According to the academic source reading is defined as an intellectual process that includes

decoding symbols to arrive at a meaning and is also an active process of constructing

meaning. Reading is also a thinking process.

There are many theories concerning the best way to teach reading and how people actually

learn to read. As in many instructional practices, some theories come and go in popularity,

and some have greater success than others. I will be discussing the bottom- up theory in

reading.

The bottom-up reading model involves a step-by-step mastery of reading components so that

the student eventually becomes literate. This theory relies on direct and explicit instruction of

the five components of reading throughout early childhood education.

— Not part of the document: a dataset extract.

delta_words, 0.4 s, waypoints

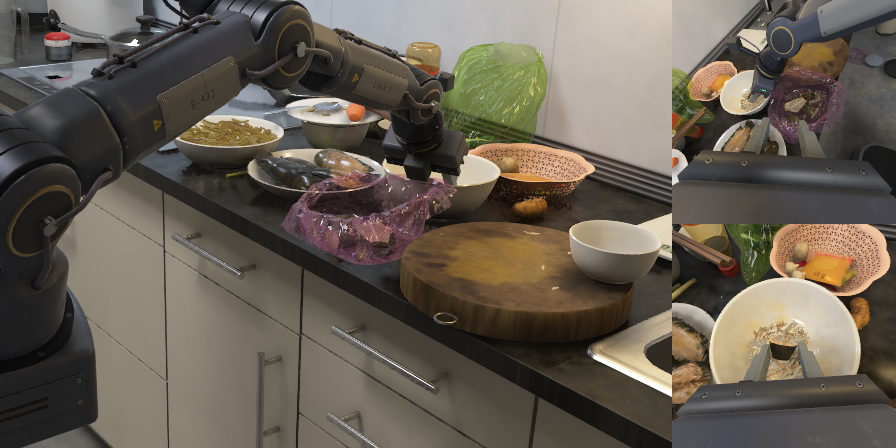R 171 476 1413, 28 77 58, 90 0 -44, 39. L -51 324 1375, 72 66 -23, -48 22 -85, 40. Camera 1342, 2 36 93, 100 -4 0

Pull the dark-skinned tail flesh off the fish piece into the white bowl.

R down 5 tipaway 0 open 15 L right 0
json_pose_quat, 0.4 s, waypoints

The term "bottom up" is exactly how this process works. The initial focus for early literacy is

the instruction of the basic or foundational skills necessary for life-long mastery of literacy

and the components of reading. In bottom-up reading activities, student learn to read from the

bottom, or foundation, up to concepts like reading comprehension.

The bottom-up theory says that reading is a skill in which students learn to read in a step-by-

step way. This approach utilizes a building-block approach starting with the foundation of

phonics and phonemic awareness. The theory recognizes that students must first learn the

basics to fully understand the more complex components, such as comprehension and

inferences.
The bottom-up theory is widely used because of its sequential approach. This theory

recognizes reading as a development process that is best learned in a way that starts with a

foundation and builds with complexity.

The bottom-up reading model is what most parents of children are familiar with: learning the

alphabet, learning what sounds the letters make, beginning to string the sounds together while

getting an understanding of phonics and then eventually approaching a text.

The bottom-up model helps the top-down model to do what it does so well. Students begin to

recognize words, which increases their speed and begins to give them the chance to use

context to figure out what new words are. The context is also supplied by the theme or

content of the work in question. Readers are not passive recipients of information but are

active contributors to the meaning of the text.